Sunday, September 11, 2016

Review of "March: Book Three," by John Lewis, Andrew Aydin and Nate Powell



Review of

March: Book Three, by John Lewis, Andrew Aydin and Nate Powell ISBN 9781603094023

Five out of five stars

 For many years I have been a proponent of education by any means possible. Any medium that generates an interest in learning should be utilized to the greatest extent possible. This book is an existence proof of how an unusual mechanism, in this case a graphic novel, can be used to teach one of the most important lessons of history.
 Given the passage of time, much of what had to be done to force the establishment of true civil rights in the United States has lost the significance in the minds of the latest generations.
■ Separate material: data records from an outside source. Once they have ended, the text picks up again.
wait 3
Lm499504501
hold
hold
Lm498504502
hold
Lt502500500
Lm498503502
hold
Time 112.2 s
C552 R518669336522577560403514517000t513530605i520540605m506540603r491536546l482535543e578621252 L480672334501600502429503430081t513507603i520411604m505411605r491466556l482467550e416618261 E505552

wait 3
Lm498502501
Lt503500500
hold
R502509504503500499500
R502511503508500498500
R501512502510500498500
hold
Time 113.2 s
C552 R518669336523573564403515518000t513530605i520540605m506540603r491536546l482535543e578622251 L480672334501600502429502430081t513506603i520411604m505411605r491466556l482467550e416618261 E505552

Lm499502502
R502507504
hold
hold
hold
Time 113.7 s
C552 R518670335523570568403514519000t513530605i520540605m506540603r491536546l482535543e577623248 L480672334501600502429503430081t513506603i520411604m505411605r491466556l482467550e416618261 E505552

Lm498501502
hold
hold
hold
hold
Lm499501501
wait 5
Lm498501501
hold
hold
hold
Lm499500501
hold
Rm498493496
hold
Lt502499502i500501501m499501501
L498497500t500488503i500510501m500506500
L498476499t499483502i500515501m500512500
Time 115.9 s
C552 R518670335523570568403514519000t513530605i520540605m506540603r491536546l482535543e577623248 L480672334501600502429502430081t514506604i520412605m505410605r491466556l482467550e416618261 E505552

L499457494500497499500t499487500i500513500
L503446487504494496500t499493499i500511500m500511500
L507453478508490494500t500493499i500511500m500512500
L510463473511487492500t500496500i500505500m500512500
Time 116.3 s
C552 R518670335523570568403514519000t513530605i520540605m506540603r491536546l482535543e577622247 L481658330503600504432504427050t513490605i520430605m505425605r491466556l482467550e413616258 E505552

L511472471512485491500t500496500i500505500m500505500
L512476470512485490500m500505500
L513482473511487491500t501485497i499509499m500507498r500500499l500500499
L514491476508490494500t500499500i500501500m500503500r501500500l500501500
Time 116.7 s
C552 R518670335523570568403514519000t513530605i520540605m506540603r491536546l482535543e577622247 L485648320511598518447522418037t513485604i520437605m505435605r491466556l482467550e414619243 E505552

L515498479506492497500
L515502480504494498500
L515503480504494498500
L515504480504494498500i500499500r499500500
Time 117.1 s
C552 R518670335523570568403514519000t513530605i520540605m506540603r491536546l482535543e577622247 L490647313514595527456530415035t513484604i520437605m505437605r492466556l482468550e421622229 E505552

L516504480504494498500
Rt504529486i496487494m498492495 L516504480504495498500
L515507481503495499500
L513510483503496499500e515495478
Simple things that many black people do today, such as eating lunch is a cafe, are rights and opportunities that were forcibly denied within the memories of many people that still live.
 This book is one of the most powerful history books ever written, for it is not a collection of academic style text with charts and images. It presents the words of the people as dialog balloons and the events in the form of images drawn with great power of expression, even though there is no color.
 The reader/viewer is taken inside the organizations of the Civil Rights Movement so that they can understand the thoughts and disagreements of the principals. One of the greatest contributions to history from this book is the relative roles played by some of the people that led the movement. Martin Luther King Jr. has gone down as the one with a federal holiday, but many people endured beatings and other hardships in order to make that possible.
 This book and the other two in the series should be mandatory reading for high school history requirements. They tell history as it really happened, not through an academic lens. College teachers of history can also use them to great effect in their courses on twentieth century American history.